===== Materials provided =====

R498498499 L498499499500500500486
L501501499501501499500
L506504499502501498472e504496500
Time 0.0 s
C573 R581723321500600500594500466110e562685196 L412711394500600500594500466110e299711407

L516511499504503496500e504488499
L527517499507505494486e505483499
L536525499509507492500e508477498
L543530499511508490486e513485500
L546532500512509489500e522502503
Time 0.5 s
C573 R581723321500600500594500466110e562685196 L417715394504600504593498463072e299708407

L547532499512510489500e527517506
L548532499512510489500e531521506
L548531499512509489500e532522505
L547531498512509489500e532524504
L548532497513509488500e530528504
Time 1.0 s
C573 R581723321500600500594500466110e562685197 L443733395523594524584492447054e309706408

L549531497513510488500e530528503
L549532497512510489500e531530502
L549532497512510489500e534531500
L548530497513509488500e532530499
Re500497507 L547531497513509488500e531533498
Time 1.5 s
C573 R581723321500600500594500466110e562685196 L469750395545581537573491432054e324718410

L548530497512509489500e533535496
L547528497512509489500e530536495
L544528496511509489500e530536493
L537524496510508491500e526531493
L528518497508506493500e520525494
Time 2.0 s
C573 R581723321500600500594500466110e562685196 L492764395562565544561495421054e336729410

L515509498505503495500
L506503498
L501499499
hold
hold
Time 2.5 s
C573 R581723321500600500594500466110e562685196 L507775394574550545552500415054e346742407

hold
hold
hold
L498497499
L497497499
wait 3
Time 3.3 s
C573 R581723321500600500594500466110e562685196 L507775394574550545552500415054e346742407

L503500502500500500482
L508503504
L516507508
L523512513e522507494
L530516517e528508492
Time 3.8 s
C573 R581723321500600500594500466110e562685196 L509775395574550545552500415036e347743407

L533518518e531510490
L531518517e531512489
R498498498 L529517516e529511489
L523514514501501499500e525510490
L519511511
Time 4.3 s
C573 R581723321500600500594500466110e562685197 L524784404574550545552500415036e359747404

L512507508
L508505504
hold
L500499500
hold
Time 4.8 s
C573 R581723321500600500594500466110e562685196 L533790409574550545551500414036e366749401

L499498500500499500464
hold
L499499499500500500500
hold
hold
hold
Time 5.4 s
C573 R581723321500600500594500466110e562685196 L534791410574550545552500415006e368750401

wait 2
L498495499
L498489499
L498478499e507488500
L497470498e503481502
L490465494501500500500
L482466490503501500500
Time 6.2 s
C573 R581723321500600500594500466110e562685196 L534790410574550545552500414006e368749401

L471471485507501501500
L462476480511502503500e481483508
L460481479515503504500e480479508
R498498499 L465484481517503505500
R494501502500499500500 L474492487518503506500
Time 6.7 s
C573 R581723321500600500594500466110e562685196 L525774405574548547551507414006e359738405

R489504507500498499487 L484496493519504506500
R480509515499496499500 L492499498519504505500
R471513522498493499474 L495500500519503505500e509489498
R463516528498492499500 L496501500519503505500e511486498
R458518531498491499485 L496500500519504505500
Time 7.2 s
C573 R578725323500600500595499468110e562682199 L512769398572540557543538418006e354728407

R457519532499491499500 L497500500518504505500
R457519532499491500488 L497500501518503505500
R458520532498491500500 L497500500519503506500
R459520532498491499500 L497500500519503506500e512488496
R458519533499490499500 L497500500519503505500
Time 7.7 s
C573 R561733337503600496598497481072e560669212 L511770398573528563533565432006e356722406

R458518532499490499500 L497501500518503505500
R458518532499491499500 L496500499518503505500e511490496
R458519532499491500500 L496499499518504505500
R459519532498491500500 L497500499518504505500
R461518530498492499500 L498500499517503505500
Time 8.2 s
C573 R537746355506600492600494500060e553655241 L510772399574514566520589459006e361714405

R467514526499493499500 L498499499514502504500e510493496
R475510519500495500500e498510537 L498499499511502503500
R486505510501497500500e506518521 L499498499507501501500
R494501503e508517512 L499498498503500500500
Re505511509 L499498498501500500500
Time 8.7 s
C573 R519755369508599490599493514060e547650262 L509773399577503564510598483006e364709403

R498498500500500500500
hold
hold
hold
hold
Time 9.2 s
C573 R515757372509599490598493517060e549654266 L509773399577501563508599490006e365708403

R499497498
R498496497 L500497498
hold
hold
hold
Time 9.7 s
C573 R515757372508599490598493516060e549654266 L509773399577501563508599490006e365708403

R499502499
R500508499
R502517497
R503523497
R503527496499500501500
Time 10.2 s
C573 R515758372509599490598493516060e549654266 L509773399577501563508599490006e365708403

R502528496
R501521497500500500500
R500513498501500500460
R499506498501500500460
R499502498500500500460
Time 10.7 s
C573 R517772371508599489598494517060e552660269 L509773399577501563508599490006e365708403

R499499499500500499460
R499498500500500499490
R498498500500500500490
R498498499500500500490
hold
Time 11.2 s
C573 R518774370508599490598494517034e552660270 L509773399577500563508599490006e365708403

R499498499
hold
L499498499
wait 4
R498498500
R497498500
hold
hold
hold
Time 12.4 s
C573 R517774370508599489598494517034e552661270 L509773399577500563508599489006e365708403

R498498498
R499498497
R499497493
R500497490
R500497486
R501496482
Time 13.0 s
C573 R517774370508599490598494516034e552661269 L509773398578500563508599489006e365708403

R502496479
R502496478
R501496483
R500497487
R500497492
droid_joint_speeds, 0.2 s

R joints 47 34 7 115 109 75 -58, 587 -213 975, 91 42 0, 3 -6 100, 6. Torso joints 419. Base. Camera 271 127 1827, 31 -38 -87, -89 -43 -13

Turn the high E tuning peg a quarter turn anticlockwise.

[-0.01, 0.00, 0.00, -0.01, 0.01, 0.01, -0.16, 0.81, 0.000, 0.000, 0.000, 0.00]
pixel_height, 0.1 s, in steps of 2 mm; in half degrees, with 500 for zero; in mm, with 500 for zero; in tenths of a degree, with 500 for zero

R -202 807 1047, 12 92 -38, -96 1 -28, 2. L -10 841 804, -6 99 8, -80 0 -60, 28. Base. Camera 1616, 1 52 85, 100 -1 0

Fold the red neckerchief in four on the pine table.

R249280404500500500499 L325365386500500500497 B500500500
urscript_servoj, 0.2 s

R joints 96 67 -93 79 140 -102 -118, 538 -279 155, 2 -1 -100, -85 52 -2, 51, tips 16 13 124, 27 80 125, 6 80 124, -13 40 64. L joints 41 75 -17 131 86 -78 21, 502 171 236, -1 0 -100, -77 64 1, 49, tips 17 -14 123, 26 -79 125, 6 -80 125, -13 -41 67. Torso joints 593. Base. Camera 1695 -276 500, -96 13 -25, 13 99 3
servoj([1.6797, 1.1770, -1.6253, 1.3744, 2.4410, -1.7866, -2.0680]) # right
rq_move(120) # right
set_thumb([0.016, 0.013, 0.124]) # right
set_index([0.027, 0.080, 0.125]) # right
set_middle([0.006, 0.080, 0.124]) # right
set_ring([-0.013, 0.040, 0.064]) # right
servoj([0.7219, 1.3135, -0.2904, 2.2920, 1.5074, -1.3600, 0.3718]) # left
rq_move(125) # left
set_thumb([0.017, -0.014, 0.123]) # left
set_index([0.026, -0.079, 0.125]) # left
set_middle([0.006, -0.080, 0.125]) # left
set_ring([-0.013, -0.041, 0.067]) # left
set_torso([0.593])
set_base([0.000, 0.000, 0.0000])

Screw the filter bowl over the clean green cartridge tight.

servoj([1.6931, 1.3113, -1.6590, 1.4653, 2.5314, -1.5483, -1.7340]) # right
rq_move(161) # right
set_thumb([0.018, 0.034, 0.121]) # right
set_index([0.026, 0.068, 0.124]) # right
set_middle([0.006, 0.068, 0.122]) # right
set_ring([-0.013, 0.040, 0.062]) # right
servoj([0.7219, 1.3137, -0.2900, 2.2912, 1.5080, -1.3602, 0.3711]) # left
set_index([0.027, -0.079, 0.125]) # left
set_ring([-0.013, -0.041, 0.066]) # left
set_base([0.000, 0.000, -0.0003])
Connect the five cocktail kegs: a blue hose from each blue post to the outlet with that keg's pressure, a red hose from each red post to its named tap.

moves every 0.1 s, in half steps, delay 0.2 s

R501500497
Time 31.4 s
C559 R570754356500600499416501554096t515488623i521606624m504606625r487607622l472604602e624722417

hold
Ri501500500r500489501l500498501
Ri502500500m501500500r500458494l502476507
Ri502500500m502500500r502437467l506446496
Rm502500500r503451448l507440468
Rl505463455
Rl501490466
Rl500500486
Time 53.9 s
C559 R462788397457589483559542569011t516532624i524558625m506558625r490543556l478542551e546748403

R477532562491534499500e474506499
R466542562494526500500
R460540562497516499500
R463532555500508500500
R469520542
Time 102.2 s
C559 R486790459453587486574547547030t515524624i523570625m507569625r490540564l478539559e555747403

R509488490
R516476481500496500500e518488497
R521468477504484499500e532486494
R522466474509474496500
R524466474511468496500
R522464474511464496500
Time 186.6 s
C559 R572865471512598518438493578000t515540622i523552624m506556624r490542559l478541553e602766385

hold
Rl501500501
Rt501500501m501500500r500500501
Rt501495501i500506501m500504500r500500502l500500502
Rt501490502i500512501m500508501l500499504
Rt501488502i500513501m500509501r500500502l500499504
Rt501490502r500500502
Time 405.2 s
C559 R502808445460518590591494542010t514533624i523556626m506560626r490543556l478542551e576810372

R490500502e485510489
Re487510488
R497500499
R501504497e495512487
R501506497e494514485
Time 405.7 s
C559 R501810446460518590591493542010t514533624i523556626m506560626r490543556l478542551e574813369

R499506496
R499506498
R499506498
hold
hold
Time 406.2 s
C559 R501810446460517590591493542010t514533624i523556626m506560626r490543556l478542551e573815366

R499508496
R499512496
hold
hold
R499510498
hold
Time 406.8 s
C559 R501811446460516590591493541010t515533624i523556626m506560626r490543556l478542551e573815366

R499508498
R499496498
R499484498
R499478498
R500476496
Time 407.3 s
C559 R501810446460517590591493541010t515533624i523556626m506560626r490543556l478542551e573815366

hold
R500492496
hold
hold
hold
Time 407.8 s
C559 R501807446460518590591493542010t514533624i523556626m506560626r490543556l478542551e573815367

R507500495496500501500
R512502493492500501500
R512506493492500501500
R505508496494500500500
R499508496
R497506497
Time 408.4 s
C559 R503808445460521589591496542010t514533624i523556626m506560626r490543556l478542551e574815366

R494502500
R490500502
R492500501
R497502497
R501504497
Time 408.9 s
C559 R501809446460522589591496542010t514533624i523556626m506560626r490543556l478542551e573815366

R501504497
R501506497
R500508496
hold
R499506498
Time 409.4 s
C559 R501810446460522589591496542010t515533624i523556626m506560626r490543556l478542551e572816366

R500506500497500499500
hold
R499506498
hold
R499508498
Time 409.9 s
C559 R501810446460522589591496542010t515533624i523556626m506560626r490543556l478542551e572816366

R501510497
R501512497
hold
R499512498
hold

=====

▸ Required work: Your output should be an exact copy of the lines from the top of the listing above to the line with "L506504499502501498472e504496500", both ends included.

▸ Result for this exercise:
R498498499 L498499499500500500486
L501501499501501499500
L506504499502501498472e504496500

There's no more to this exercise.